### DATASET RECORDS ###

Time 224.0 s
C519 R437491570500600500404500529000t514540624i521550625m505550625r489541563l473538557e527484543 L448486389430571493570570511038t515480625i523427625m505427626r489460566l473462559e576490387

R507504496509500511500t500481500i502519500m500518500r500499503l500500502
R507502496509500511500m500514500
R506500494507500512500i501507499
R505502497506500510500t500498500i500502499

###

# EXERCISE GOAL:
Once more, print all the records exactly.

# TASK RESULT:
Time 224.0 s
C519 R437491570500600500404500529000t514540624i521550625m505550625r489541563l473538557e527484543 L448486389430571493570570511038t515480625i523427625m505427626r489460566l473462559e576490387

R507504496509500511500t500481500i502519500m500518500r500499503l500500502
R507502496509500511500m500514500
R506500494507500512500i501507499
R505502497506500510500t500498500i500502499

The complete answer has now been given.